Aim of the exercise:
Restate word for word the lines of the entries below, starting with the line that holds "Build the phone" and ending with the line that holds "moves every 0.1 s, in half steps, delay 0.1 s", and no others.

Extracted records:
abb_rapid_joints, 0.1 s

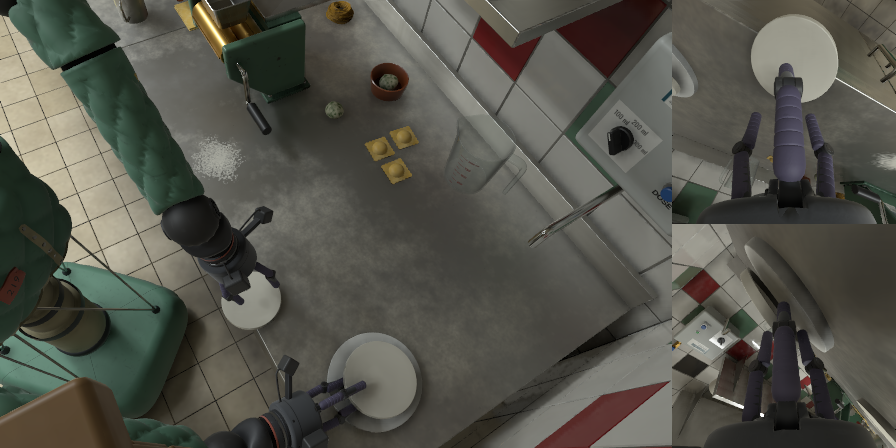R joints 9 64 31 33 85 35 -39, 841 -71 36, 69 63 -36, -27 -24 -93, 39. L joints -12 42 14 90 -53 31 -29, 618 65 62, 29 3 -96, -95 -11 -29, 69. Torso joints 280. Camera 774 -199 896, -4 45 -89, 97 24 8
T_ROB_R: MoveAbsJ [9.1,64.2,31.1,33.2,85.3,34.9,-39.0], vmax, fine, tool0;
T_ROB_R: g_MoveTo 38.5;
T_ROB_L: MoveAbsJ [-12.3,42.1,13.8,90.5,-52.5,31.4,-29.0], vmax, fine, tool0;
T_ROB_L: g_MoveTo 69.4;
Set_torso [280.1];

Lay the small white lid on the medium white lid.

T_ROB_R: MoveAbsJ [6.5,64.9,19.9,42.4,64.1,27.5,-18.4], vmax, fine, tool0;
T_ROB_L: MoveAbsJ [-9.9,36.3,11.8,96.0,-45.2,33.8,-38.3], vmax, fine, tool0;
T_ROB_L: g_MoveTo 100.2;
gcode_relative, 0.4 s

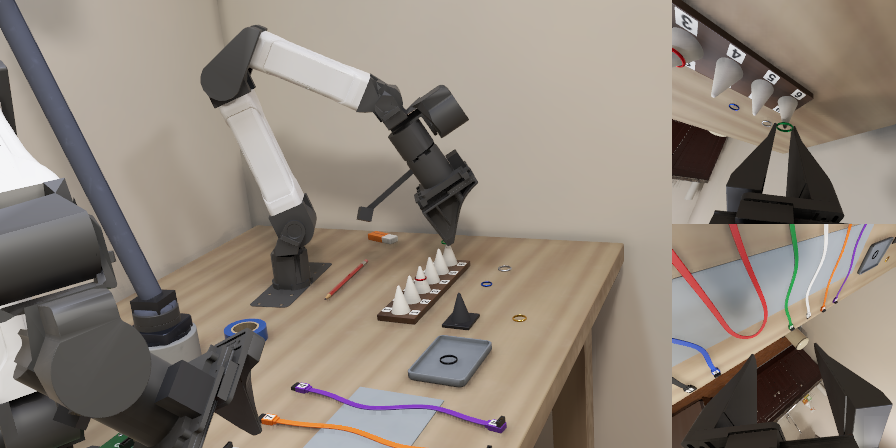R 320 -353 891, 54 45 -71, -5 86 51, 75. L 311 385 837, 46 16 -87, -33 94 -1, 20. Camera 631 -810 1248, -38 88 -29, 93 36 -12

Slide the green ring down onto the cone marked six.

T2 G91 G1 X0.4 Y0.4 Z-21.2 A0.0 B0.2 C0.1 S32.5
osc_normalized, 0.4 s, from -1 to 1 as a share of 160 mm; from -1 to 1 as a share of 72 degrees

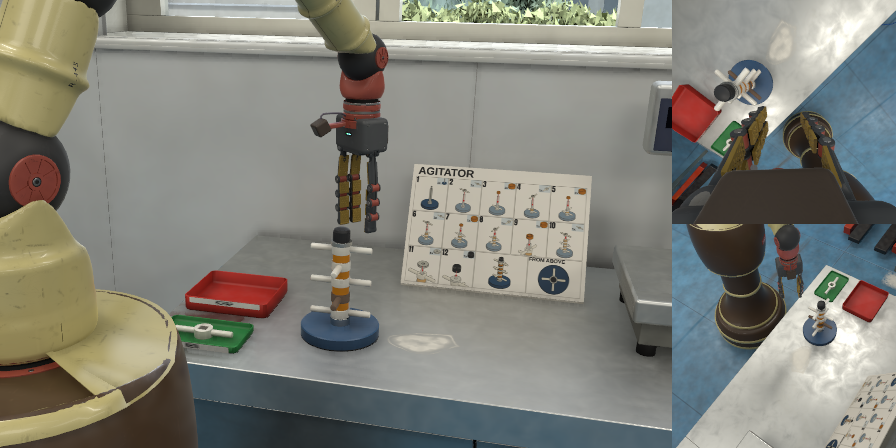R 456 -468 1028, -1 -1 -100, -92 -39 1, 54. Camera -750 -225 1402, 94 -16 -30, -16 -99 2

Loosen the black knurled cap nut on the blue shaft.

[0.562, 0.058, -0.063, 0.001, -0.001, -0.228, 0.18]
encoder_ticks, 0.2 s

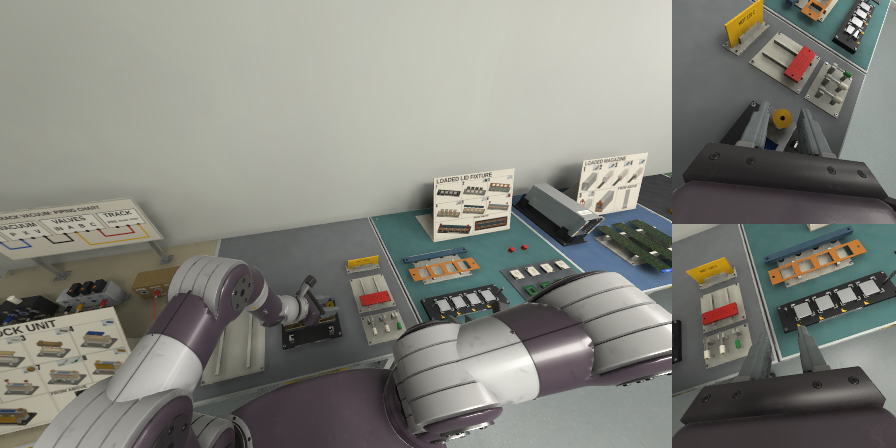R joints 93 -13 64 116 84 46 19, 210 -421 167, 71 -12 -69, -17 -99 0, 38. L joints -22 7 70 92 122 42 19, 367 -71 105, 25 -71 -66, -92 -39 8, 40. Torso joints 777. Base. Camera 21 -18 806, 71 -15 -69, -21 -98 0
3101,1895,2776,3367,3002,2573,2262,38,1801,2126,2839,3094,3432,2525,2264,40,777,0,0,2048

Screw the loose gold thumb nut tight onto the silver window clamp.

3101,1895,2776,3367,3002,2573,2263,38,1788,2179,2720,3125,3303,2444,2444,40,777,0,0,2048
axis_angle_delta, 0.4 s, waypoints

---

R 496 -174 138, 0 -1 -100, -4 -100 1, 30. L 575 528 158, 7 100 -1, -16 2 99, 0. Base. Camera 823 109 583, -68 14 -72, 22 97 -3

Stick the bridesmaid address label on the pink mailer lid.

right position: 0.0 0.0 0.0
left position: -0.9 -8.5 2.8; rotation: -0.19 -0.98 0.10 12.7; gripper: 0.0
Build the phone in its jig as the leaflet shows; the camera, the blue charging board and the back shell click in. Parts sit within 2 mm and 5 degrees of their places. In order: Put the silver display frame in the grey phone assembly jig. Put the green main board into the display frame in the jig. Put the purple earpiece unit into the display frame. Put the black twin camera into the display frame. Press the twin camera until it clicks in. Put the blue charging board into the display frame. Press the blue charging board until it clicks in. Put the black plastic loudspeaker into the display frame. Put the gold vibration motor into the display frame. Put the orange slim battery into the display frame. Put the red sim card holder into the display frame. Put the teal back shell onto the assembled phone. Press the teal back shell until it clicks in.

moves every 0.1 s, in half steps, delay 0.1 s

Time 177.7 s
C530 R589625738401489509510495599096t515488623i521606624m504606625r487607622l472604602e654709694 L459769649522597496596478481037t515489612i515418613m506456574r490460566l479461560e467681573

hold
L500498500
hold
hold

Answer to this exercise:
Build the phone in its jig as the leaflet shows; the camera, the blue charging board and the back shell click in. Parts sit within 2 mm and 5 degrees of their places. In order: Put the silver display frame in the grey phone assembly jig. Put the green main board into the display frame in the jig. Put the purple earpiece unit into the display frame. Put the black twin camera into the display frame. Press the twin camera until it clicks in. Put the blue charging board into the display frame. Press the blue charging board until it clicks in. Put the black plastic loudspeaker into the display frame. Put the gold vibration motor into the display frame. Put the orange slim battery into the display frame. Put the red sim card holder into the display frame. Put the teal back shell onto the assembled phone. Press the teal back shell until it clicks in.

moves every 0.1 s, in half steps, delay 0.1 s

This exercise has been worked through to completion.